Understanding the significance of internet’s distribution engines - search and recommendation, requires a refresher on how commerce (and media distribution) took place pre-internet and the rapid technological evolution in the last 30 years of internet proliferation.
The 1950-60s were the age of mass consumerism and mass media; P&G and Coca Cola captured the then-modern consumer’s mindset. They built their vast value chains by building strong processes around R&D, manufacturing, branding and distribution. Integrating these functions well was key to winning in the marketplace - a battle of customer attention and customer choice fought in TV screens and on shelf spaces.
While TV screens mass propagated the values of the brand to everyone watching and initiated ‘Attention’ stage, it was the shelf space at the neighborhood supermarket that ferried the customer across the entire AIDA funnel. It was here that a customer got to engage with the brand better and /interact/ with the its products.
Come 1970s and the technical progress that followed in computing and communication, commerce and media upstarts started monetizing customer’s attention. Cable companies such as Comcast, TCI, etc. were able to build strong ‘localized’ moats by bundling broadcast television channels and delivering superior TV experience via cable to customers. Bundling benefitted both network and customers and the cable companies enjoyed the advantages from economies of scale.
In commerce, Walmart came along and built an empire by optimizing the problem of ‘/determining the right assortment for the finite shelf space at the lowest price everyday/’ for the customers at a store. As the largest buyer, Walmart over time could dictate pricing terms with its suppliers.
Both Walmart and cable companies enjoyed their success by building a moat around customer touch point. Personalization was still at a zip-code/DMA level - where one Cable station or one Walmart store could maintain dominant position. Marketing had transitioned from a Mad-men style arcane art to nerdy pricing models run by statisticians.
Till now, a customer’s attention was a finite resource - limited by TV ad slots and self space. The internet upended both - the limited shelf space with its limited assortment at your nearest Walmart gave way to an infinite assortment of products visible by scrolling infinitely on your mobile screen. The distribution battleground had shifted from physical inventory (atoms) to information (bits).
Methods of information distribution and retrieval have evolved significantly over internet’s 30-year history. Version 1 was the curated media pioneered by Yahoo! in early 1990s. This technology relied on human operators curating internet pages and creating a directory.
Search engines started showing up in late 90s when manual curation of information soon became costly. User advanced search functionalities, Amazon opened up the ‘everything’ store to customers - A shopper was no longer constrained by items on shelves at the nearest supermarket; she could now scroll and browse the everything catalog.
Recommenders still played a supporting role to the more dominant search functionality. Search was the promise of delivering a one-stop storefront to an infinite inventory of content - books (Amazon web bookstore released in 1995), DVDs (Netflix launched DVD rental website in 1998), and digital music (iTunes released in 2001).

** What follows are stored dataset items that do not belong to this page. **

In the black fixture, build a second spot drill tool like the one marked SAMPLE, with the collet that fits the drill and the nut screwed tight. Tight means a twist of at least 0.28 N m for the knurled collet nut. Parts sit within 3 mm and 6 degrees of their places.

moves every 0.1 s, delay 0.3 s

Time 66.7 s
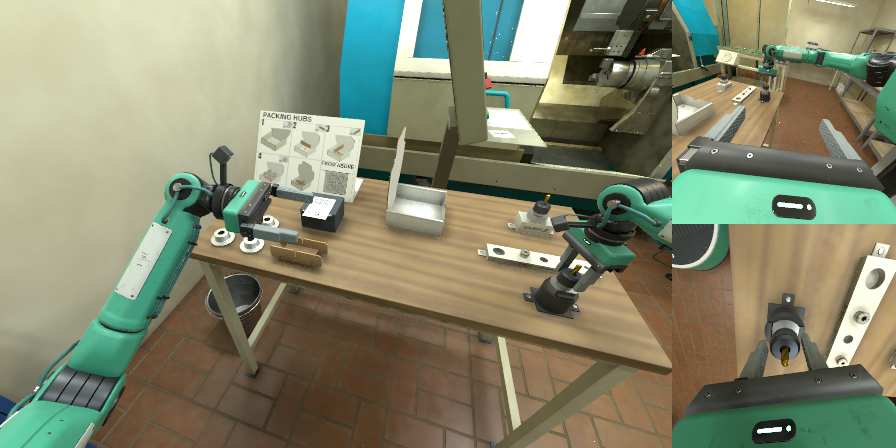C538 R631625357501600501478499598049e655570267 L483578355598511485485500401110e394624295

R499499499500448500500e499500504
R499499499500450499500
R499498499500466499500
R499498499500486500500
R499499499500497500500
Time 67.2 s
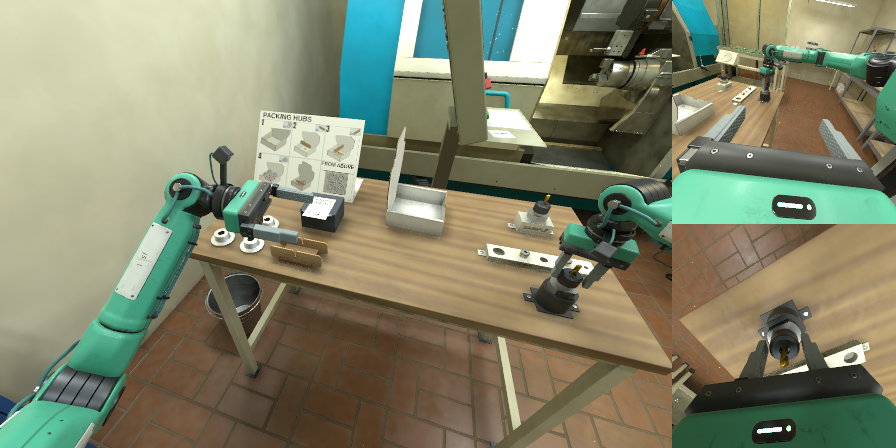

Tech Cos started hitting the /limits of search technology when the rate of content creation surpassed the rate of accurately classifying and tagging inventory/. The internet bubble witnessed the creation of marketplaces of commodities of all shapes and sizes. Soon the frontier of customer need has shifted - from /serving all the information to a customer/ to /delighting customers with contextual information/.
Recommender’s took the center stage when Netflix released the much publicized (Netflix Prize) in 2006 and awarded the winner $ 1M for beating the champion recommender in 2008. The early pioneers of RecSys systems defined context by mining customers’ transactions or explicit behavior (purchase and clicks) and identifying patterns across customers (collaborative filtering) or across content (content-based filtering) to formulate a recommendation.
New business models and technology vastly expanded the scope of what content could be. Media content consumers could now interact with one another and create their own content. ‘User generated content’ platforms such as yelp, Instagram, Twitter, etc. opened internet’s floodgates.
RecSysv1.0, which identified customer X customer or content X content similarities, worked well when the content inventory ( of books or DVDs) ‘moved’ slowly. ( number of movies released in a year is on a scale of 1000s, and books on a scale of 100,000s).
When platforms opened up to UGCs (YouTube) and expanded to new countries with different languages, different preferences and lingual characteristics, the content became more ‘dynamic’.
The ruleset created using RecSys v1.0 could not apply to this new form of content. The problems with RecSys v1.0 were from its closed loop design and its adverse side-effects - filter bubbles and echo chambers. Such a system over time would converge towards a fixed set of recommendations (or making the recommendations /stale/)
New developments in RecSys started addressing these problems by implementing one or both these designs. By adding back randomness (explore) and new trends ( from search terms), these architecture de-bias the model training process.
Recommenders are now being applied in novel ways - by tightly integrating them with offline business functions and UX design - and across different content formats. From recommending apparel (Amazon vs. Stitch Fix), digital music (iTunes vs. Spotify), and short-form videos (Youtube vs. Tik Tok).
RecSys v3.0 needs to solve for Transparency, Fairness, Explainability and Trust.